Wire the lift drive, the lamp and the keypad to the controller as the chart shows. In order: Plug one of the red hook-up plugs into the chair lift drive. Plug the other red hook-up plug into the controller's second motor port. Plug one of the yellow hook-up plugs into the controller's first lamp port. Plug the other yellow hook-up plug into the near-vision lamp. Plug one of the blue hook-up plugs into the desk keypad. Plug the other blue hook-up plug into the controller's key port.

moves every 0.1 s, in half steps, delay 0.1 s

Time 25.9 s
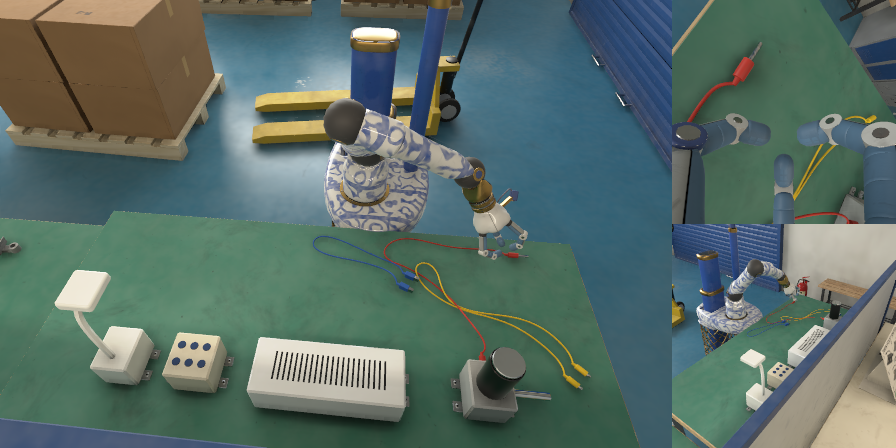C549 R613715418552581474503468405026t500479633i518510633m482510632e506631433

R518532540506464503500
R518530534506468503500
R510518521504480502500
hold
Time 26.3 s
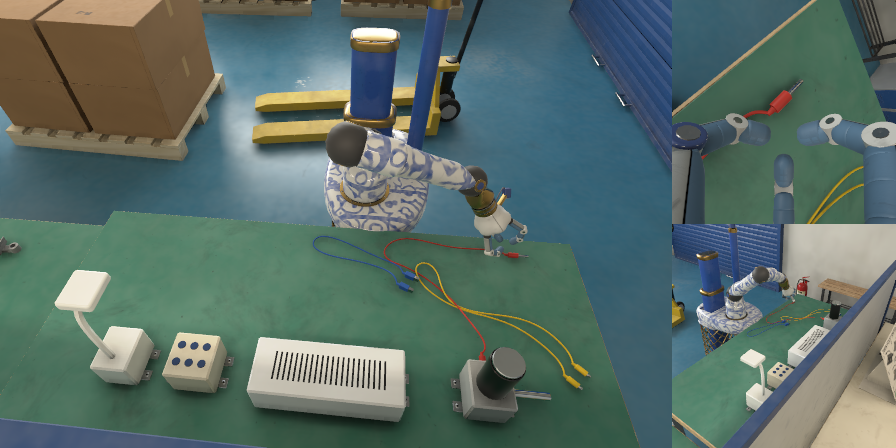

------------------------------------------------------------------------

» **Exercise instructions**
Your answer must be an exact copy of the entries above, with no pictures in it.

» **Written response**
Wire the lift drive, the lamp and the keypad to the controller as the chart shows. In order: Plug one of the red hook-up plugs into the chair lift drive. Plug the other red hook-up plug into the controller's second motor port. Plug one of the yellow hook-up plugs into the controller's first lamp port. Plug the other yellow hook-up plug into the near-vision lamp. Plug one of the blue hook-up plugs into the desk keypad. Plug the other blue hook-up plug into the controller's key port.

moves every 0.1 s, in half steps, delay 0.1 s

Time 25.9 s
C549 R613715418552581474503468405026t500479633i518510633m482510632e506631433

R518532540506464503500
R518530534506468503500
R510518521504480502500
hold
Time 26.3 s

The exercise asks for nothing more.